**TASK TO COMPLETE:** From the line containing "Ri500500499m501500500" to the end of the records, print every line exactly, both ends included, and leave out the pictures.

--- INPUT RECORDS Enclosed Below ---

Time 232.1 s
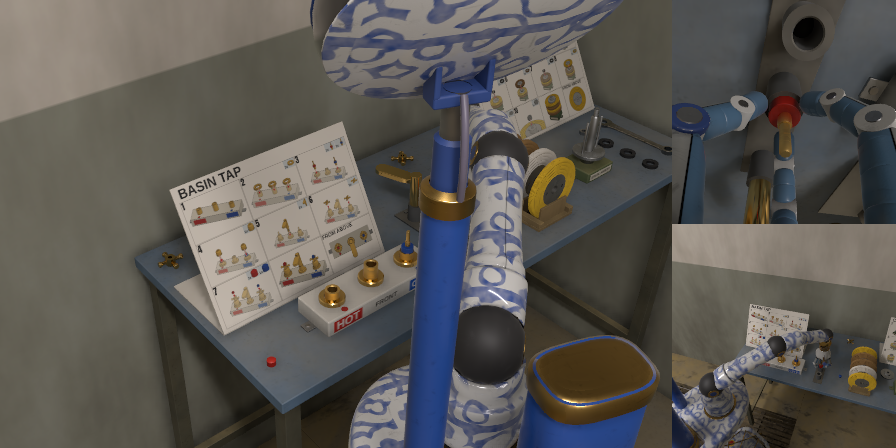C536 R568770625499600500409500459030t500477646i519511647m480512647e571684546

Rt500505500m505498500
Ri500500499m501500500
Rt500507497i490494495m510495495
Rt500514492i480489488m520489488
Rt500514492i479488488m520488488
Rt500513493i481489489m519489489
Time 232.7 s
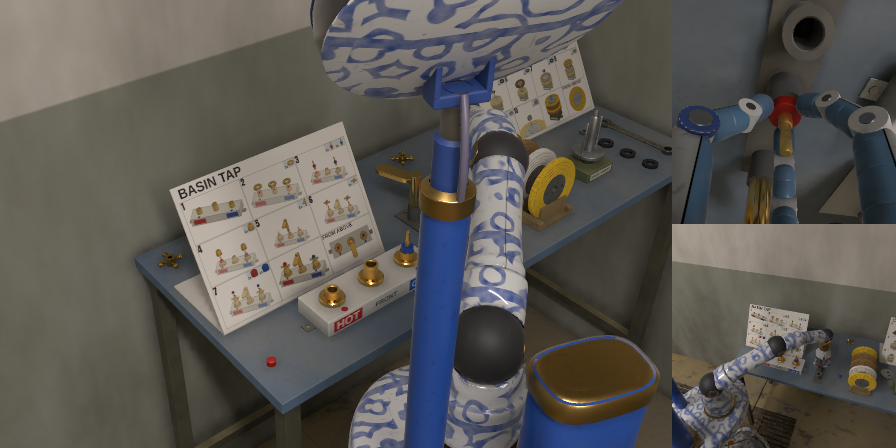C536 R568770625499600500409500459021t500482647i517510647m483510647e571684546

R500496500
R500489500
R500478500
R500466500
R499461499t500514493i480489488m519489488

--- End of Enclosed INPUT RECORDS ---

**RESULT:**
Ri500500499m501500500
Rt500507497i490494495m510495495
Rt500514492i480489488m520489488
Rt500514492i479488488m520488488
Rt500513493i481489489m519489489
Time 232.7 s
C536 R568770625499600500409500459021t500482647i517510647m483510647e571684546

R500496500
R500489500
R500478500
R500466500
R499461499t500514493i480489488m519489488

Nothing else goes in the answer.